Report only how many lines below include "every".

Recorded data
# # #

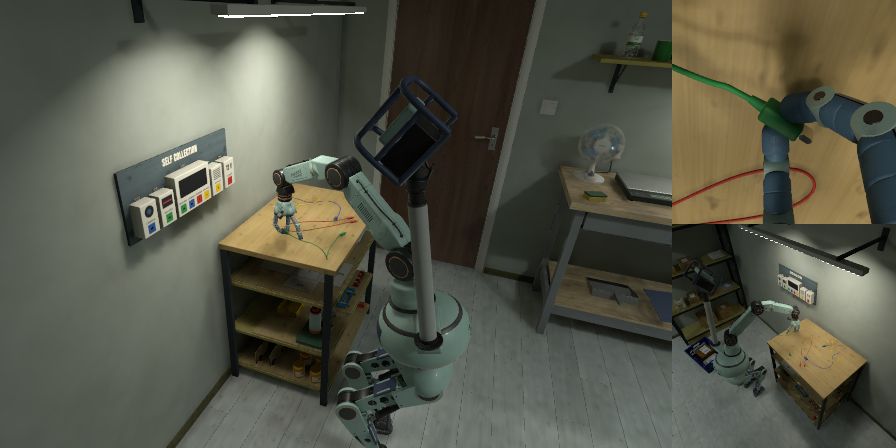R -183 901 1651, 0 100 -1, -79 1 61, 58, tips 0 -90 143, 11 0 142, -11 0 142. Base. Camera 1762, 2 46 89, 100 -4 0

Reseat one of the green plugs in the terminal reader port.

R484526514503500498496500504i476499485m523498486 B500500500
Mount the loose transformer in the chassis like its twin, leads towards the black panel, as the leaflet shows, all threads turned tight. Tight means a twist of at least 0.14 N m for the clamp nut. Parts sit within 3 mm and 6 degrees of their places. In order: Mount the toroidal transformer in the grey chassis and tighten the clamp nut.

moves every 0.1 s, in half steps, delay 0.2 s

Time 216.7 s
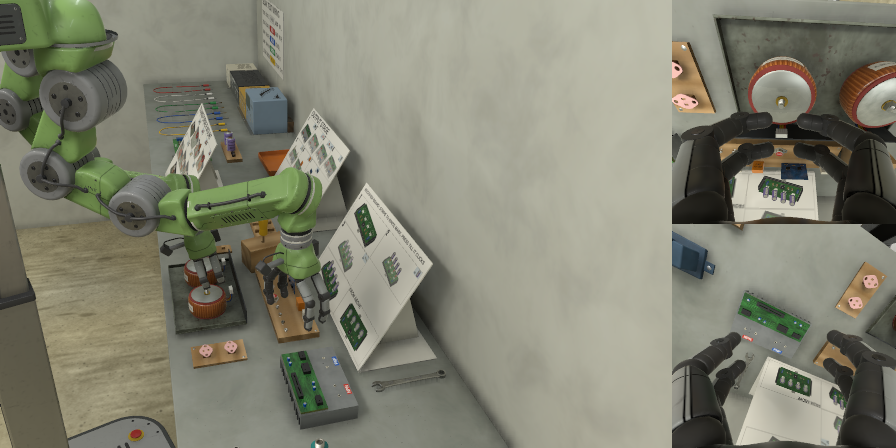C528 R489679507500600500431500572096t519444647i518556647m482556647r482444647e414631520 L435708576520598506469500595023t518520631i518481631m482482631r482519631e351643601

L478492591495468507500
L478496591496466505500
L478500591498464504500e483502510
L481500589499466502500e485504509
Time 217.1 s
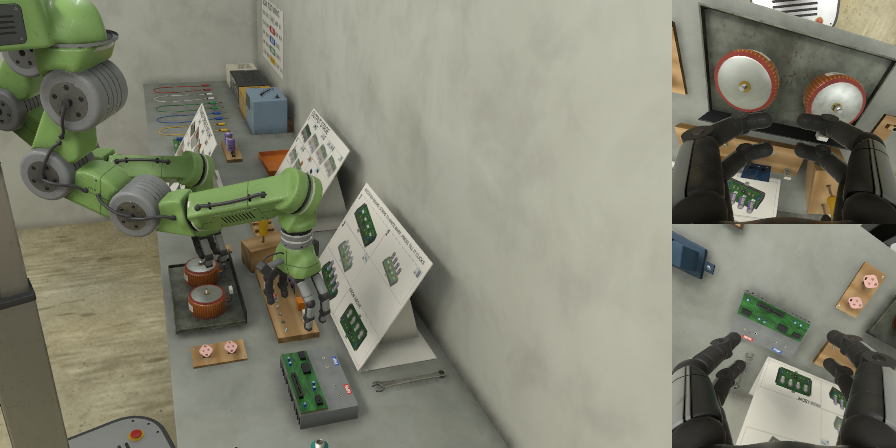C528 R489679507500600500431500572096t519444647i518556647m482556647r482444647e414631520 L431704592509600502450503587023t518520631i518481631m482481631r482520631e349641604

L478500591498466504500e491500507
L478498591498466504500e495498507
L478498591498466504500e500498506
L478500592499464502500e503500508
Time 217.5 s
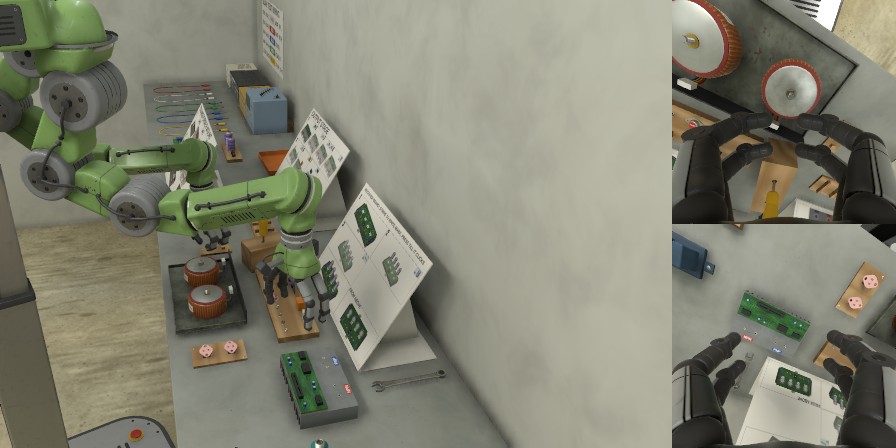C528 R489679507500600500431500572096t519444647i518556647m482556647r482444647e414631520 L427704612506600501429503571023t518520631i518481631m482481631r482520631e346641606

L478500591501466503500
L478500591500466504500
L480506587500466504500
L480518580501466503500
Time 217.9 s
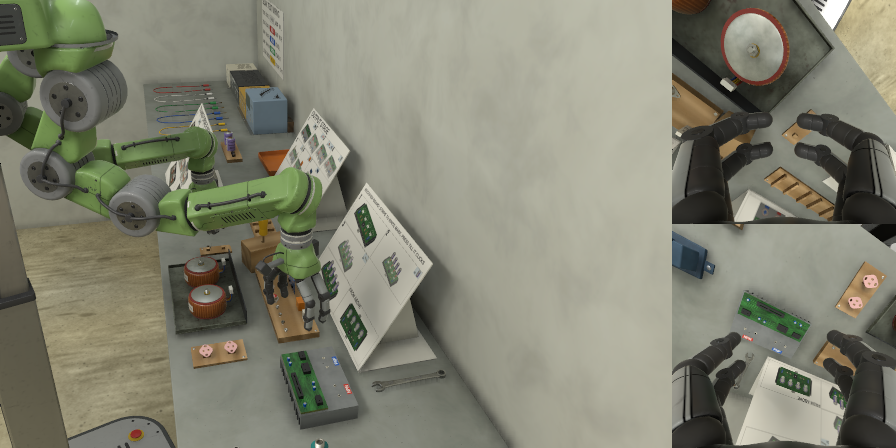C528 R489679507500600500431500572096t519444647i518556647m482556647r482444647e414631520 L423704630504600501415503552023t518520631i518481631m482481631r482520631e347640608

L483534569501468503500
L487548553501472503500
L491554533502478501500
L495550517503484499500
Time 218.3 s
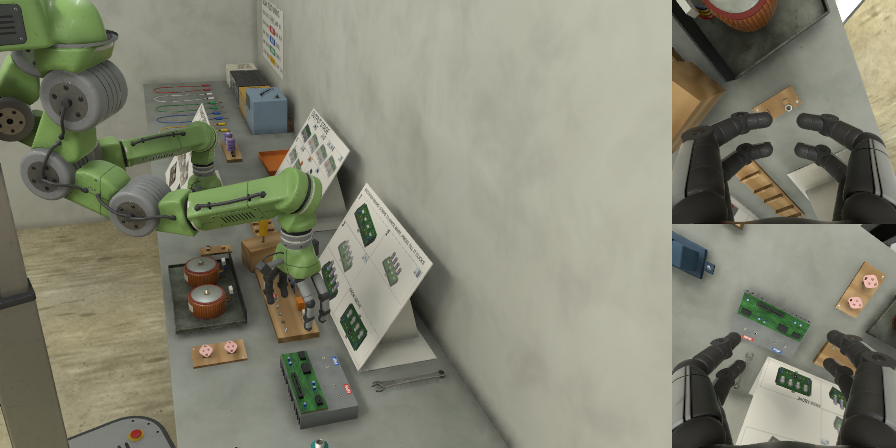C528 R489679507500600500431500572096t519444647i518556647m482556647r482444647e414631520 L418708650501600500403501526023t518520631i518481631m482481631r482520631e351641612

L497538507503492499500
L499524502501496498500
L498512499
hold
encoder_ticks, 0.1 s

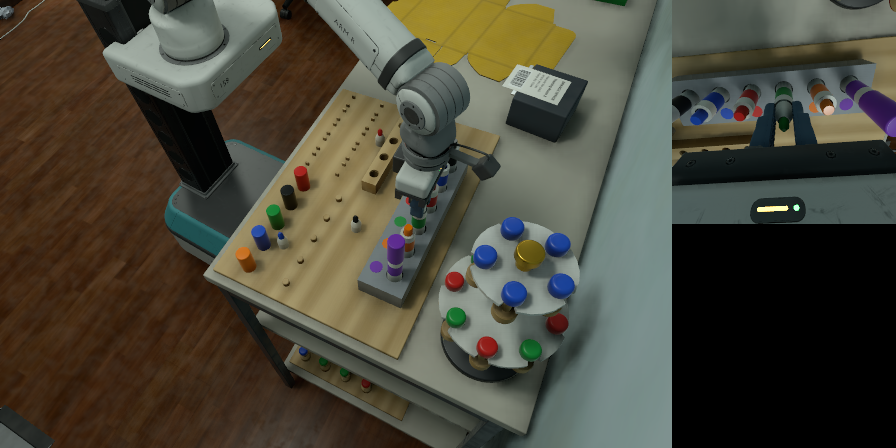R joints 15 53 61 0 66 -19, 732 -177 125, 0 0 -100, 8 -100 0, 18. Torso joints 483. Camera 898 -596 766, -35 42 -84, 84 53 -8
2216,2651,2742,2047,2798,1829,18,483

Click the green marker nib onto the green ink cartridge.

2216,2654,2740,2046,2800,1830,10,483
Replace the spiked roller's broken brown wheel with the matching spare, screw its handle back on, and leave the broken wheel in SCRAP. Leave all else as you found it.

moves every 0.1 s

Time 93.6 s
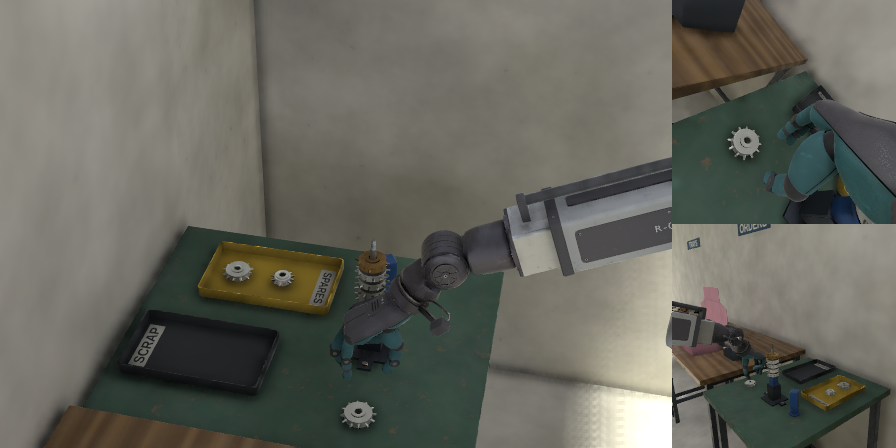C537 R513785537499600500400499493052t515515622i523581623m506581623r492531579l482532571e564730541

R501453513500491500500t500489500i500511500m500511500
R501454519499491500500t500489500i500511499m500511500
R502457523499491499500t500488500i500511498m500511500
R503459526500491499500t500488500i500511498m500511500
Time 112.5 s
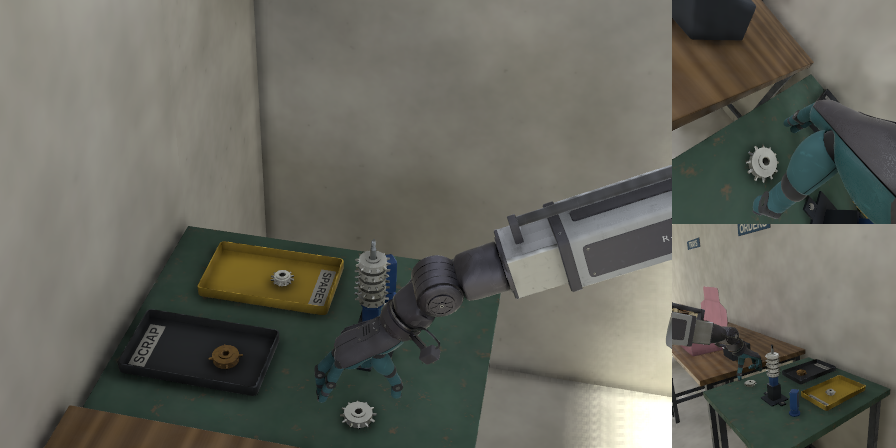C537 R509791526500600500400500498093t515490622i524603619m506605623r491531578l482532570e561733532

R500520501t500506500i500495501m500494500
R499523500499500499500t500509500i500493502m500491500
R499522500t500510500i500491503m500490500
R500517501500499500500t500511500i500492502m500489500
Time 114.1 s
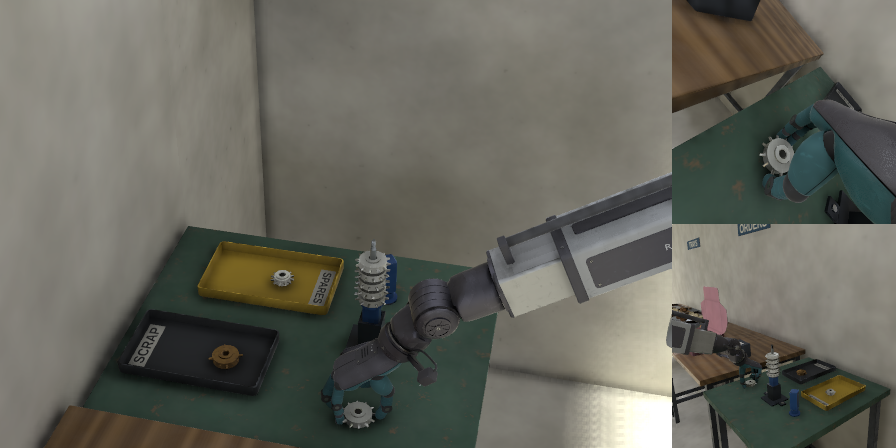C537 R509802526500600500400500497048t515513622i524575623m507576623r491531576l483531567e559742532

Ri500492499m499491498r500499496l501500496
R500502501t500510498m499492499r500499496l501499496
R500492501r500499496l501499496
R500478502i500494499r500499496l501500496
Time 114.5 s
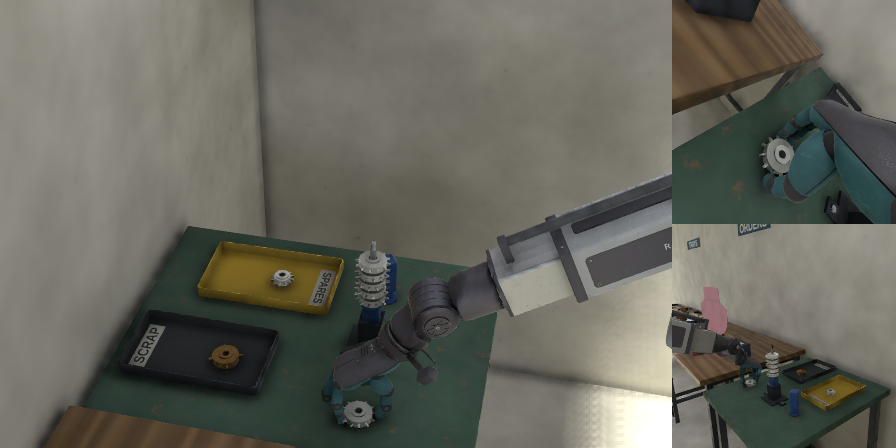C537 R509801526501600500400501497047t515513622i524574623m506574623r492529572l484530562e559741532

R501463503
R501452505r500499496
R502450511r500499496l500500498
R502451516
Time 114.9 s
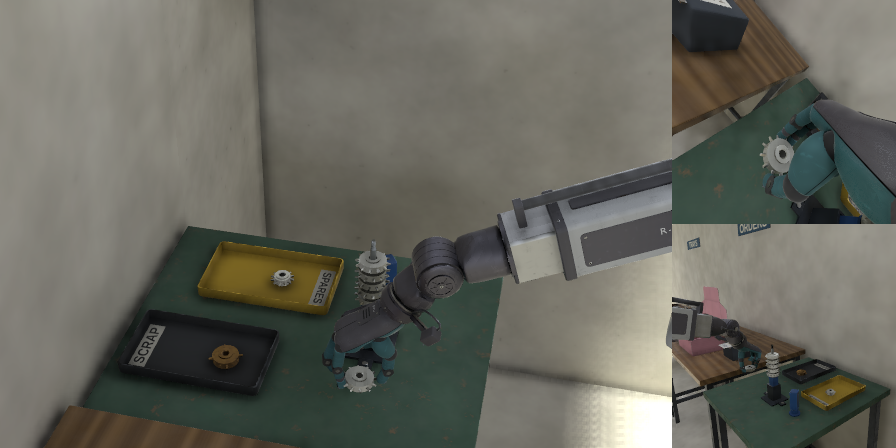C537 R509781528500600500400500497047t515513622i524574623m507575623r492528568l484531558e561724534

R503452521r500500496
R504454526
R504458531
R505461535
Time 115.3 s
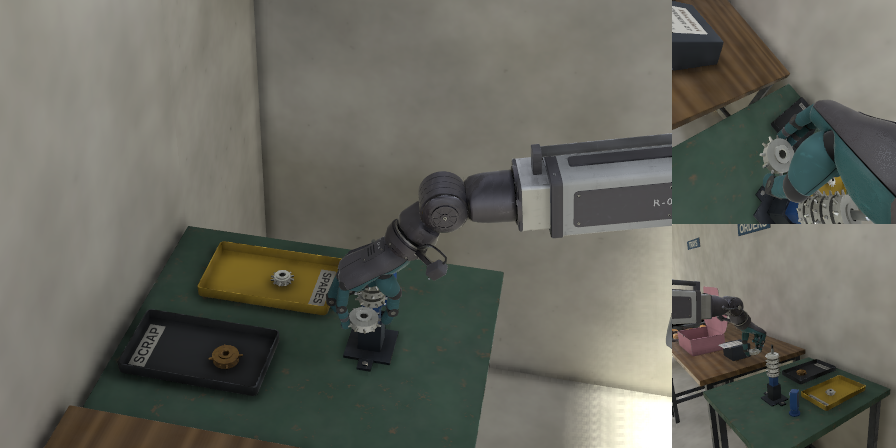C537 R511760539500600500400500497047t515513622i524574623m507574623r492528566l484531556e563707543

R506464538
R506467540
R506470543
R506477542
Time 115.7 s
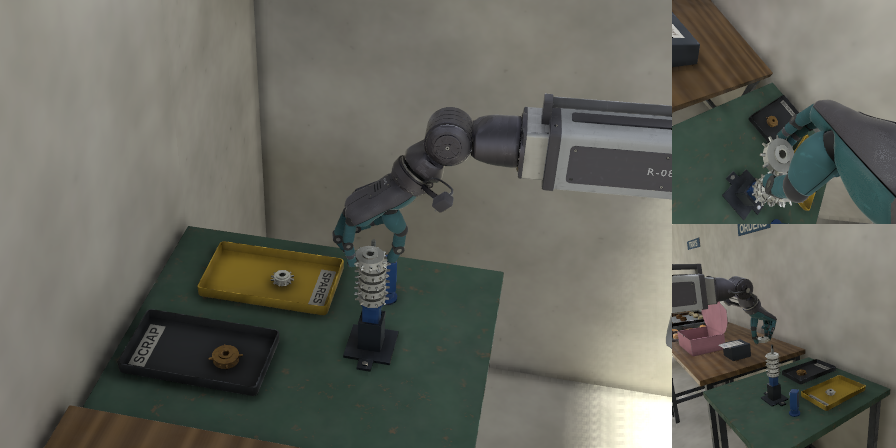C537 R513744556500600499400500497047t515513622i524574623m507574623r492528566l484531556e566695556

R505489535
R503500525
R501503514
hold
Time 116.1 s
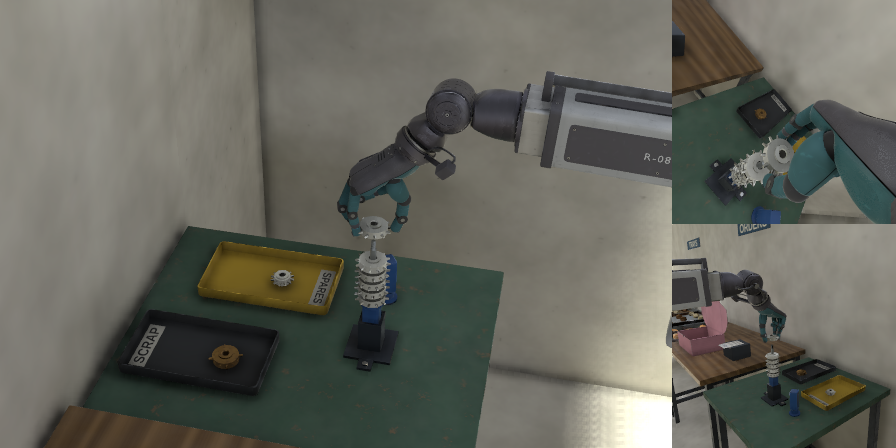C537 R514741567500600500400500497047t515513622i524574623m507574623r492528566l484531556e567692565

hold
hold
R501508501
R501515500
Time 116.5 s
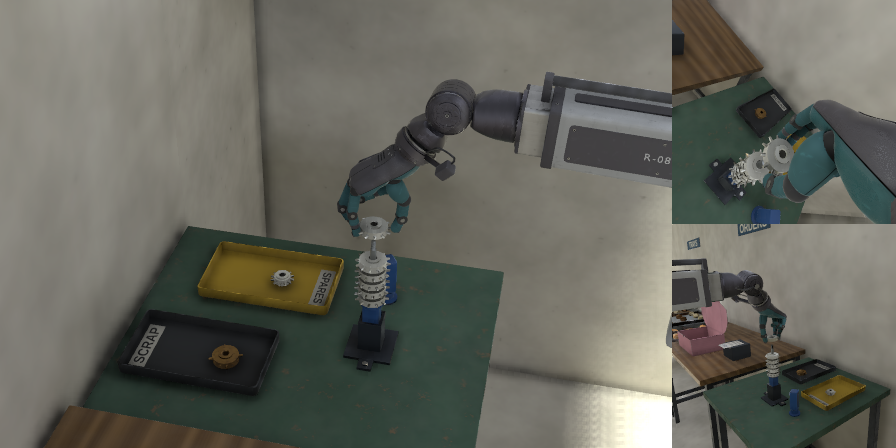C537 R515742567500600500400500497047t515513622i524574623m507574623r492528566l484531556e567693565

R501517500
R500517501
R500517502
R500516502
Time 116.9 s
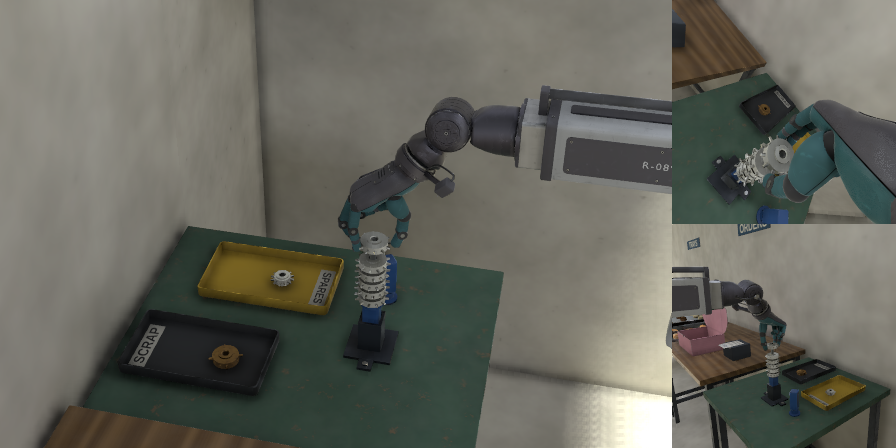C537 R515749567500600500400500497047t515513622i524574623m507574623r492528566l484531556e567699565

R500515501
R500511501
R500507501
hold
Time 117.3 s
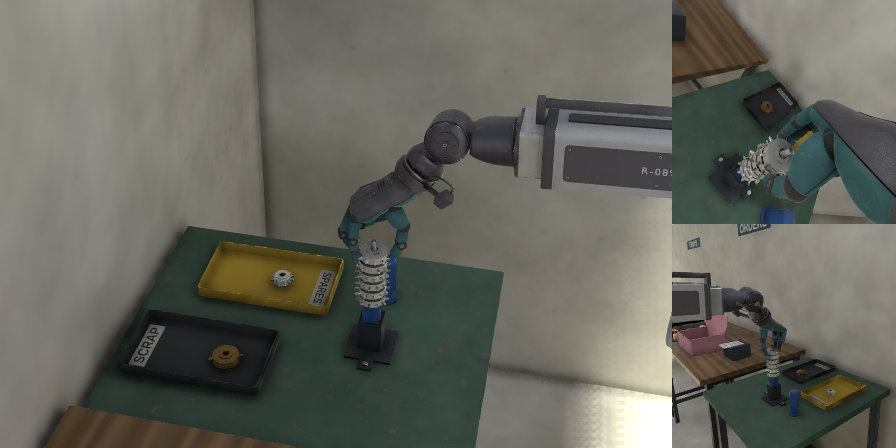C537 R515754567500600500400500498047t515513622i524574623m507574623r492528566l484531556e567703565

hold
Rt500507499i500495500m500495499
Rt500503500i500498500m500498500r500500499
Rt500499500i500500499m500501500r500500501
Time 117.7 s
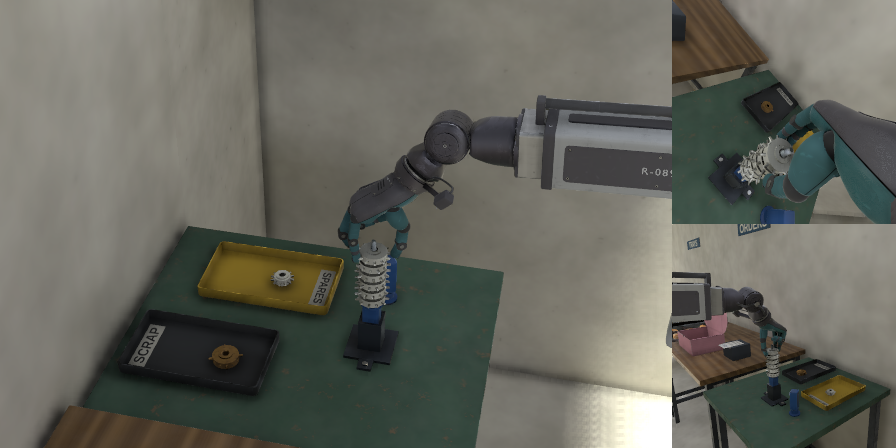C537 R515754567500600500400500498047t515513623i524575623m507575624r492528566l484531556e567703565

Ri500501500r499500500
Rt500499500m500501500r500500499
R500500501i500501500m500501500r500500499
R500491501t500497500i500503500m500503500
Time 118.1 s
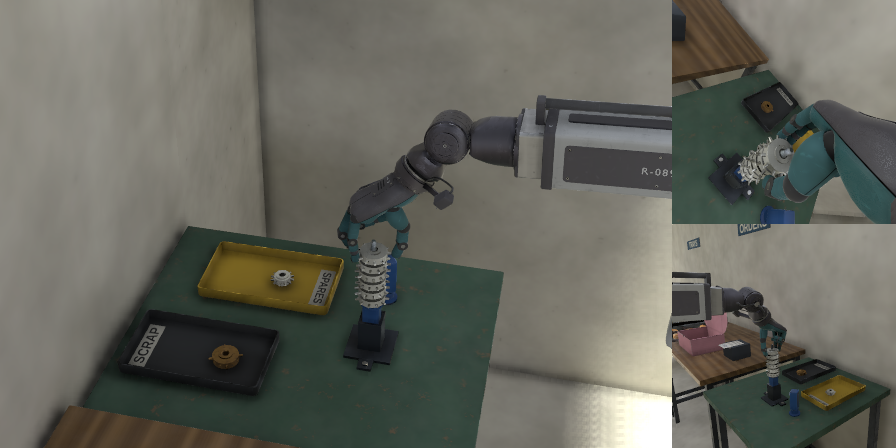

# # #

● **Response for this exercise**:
2